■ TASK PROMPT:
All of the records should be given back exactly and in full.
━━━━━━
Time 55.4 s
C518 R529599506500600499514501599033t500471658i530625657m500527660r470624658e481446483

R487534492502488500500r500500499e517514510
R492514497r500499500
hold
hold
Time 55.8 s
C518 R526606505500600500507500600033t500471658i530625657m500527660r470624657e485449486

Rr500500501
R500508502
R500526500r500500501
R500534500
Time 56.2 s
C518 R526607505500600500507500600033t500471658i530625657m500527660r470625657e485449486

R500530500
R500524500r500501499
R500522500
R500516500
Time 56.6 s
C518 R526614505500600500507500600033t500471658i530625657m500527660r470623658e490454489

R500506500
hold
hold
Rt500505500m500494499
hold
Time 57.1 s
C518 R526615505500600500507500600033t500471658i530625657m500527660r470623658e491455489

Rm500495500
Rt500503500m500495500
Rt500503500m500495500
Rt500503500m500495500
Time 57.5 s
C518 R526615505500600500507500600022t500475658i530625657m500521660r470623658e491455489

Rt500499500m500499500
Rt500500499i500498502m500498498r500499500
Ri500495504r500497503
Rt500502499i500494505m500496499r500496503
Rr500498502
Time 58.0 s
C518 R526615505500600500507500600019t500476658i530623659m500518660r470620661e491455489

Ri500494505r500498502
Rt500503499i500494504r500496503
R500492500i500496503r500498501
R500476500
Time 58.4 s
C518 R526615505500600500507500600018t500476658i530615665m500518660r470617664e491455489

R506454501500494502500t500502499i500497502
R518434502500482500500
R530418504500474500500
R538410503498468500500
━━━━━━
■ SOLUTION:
Time 55.4 s
C518 R529599506500600499514501599033t500471658i530625657m500527660r470624658e481446483

R487534492502488500500r500500499e517514510
R492514497r500499500
hold
hold
Time 55.8 s
C518 R526606505500600500507500600033t500471658i530625657m500527660r470624657e485449486

Rr500500501
R500508502
R500526500r500500501
R500534500
Time 56.2 s
C518 R526607505500600500507500600033t500471658i530625657m500527660r470625657e485449486

R500530500
R500524500r500501499
R500522500
R500516500
Time 56.6 s
C518 R526614505500600500507500600033t500471658i530625657m500527660r470623658e490454489

R500506500
hold
hold
Rt500505500m500494499
hold
Time 57.1 s
C518 R526615505500600500507500600033t500471658i530625657m500527660r470623658e491455489

Rm500495500
Rt500503500m500495500
Rt500503500m500495500
Rt500503500m500495500
Time 57.5 s
C518 R526615505500600500507500600022t500475658i530625657m500521660r470623658e491455489

Rt500499500m500499500
Rt500500499i500498502m500498498r500499500
Ri500495504r500497503
Rt500502499i500494505m500496499r500496503
Rr500498502
Time 58.0 s
C518 R526615505500600500507500600019t500476658i530623659m500518660r470620661e491455489

Ri500494505r500498502
Rt500503499i500494504r500496503
R500492500i500496503r500498501
R500476500
Time 58.4 s
C518 R526615505500600500507500600018t500476658i530615665m500518660r470617664e491455489

R506454501500494502500t500502499i500497502
R518434502500482500500
R530418504500474500500
R538410503498468500500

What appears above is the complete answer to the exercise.